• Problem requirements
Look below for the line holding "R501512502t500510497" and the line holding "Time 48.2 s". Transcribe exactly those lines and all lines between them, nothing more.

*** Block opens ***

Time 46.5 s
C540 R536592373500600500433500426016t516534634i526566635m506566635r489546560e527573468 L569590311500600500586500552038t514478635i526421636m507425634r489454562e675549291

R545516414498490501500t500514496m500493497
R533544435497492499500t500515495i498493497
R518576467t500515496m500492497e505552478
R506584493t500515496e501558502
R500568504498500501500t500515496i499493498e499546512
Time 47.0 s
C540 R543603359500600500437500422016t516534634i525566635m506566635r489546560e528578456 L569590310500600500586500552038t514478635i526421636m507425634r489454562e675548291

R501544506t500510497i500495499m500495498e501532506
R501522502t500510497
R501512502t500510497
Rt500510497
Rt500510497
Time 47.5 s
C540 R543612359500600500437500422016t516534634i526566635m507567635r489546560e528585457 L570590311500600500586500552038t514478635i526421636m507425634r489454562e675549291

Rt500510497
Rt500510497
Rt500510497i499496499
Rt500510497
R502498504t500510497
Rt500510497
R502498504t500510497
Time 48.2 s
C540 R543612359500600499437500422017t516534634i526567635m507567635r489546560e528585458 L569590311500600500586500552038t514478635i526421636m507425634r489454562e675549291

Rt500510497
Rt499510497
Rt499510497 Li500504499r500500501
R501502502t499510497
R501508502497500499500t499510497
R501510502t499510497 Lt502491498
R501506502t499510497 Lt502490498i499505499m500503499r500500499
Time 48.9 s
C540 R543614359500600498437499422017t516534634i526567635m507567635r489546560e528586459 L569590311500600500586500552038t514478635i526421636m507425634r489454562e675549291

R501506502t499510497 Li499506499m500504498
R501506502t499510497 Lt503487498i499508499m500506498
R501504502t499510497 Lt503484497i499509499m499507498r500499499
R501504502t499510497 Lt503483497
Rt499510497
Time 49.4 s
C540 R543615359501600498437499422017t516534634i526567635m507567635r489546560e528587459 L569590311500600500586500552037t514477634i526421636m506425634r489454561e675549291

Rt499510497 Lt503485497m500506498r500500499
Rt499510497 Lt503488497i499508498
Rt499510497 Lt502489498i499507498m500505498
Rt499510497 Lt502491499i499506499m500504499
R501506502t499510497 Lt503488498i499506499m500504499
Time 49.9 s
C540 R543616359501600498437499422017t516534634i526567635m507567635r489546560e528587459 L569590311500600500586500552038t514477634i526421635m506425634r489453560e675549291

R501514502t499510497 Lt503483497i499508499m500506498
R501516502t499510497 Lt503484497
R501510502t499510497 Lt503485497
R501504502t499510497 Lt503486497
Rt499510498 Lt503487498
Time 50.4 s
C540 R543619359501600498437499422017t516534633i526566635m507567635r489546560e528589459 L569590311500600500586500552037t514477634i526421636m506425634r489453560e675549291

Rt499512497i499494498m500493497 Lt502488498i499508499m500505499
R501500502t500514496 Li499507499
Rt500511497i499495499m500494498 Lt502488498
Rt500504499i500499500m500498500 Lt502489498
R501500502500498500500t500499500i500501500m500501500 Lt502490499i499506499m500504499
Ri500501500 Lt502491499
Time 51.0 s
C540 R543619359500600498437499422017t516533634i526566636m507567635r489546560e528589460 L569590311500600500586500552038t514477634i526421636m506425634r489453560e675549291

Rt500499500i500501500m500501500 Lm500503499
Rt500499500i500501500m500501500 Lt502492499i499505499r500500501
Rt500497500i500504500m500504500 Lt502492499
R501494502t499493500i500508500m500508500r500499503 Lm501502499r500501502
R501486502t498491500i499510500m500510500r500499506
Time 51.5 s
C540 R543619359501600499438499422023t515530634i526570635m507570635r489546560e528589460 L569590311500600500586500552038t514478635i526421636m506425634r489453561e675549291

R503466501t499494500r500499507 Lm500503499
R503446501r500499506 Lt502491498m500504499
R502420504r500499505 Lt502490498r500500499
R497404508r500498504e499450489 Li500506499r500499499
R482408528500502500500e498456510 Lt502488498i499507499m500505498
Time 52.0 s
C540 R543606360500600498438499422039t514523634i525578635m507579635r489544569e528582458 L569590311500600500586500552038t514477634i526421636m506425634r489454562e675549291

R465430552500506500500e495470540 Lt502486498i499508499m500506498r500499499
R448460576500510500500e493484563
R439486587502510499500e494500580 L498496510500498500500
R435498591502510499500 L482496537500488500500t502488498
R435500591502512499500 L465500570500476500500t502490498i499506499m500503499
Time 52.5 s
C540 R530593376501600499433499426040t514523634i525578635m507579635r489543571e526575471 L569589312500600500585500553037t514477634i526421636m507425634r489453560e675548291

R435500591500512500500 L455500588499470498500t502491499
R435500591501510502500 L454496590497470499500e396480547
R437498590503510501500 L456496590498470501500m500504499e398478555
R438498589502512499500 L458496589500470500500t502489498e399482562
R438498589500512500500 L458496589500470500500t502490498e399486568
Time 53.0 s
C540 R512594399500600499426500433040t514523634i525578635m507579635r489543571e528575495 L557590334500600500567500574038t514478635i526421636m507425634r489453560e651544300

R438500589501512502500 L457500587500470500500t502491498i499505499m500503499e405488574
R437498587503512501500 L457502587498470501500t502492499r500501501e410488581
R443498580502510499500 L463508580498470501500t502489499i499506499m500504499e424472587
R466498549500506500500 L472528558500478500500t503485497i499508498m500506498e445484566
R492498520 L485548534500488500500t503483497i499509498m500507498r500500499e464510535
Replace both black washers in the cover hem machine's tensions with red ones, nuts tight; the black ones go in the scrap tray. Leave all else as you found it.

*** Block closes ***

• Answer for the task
R501512502t500510497
Rt500510497
Rt500510497
Time 47.5 s
C540 R543612359500600500437500422016t516534634i526566635m507567635r489546560e528585457 L570590311500600500586500552038t514478635i526421636m507425634r489454562e675549291

Rt500510497
Rt500510497
Rt500510497i499496499
Rt500510497
R502498504t500510497
Rt500510497
R502498504t500510497
Time 48.2 s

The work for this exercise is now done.